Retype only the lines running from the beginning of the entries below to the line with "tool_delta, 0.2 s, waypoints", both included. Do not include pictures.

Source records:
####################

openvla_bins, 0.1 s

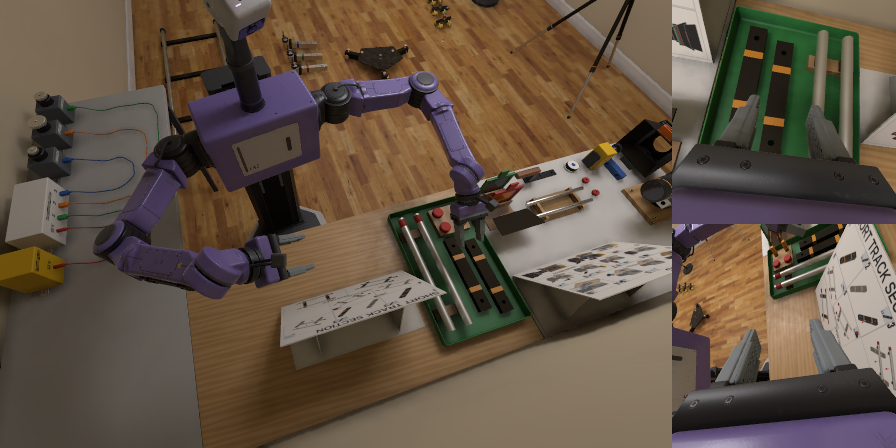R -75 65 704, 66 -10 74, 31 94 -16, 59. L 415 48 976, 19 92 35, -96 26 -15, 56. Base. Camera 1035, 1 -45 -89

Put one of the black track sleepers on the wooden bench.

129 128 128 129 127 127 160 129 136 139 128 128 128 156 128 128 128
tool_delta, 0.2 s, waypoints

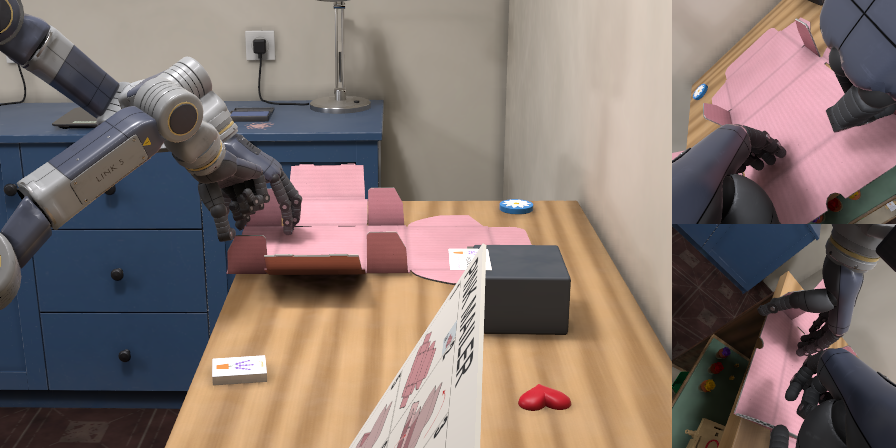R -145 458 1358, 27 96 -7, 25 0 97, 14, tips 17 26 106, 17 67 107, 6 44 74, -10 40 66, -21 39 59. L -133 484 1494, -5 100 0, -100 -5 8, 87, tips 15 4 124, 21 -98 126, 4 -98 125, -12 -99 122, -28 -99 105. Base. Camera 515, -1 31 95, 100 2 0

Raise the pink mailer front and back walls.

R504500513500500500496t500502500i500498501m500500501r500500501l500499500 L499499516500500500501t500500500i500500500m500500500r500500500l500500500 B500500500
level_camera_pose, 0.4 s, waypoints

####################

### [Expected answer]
openvla_bins, 0.1 s

R -75 65 704, 66 -10 74, 31 94 -16, 59. L 415 48 976, 19 92 35, -96 26 -15, 56. Base. Camera 1035, 1 -45 -89

Put one of the black track sleepers on the wooden bench.

129 128 128 129 127 127 160 129 136 139 128 128 128 156 128 128 128
tool_delta, 0.2 s, waypoints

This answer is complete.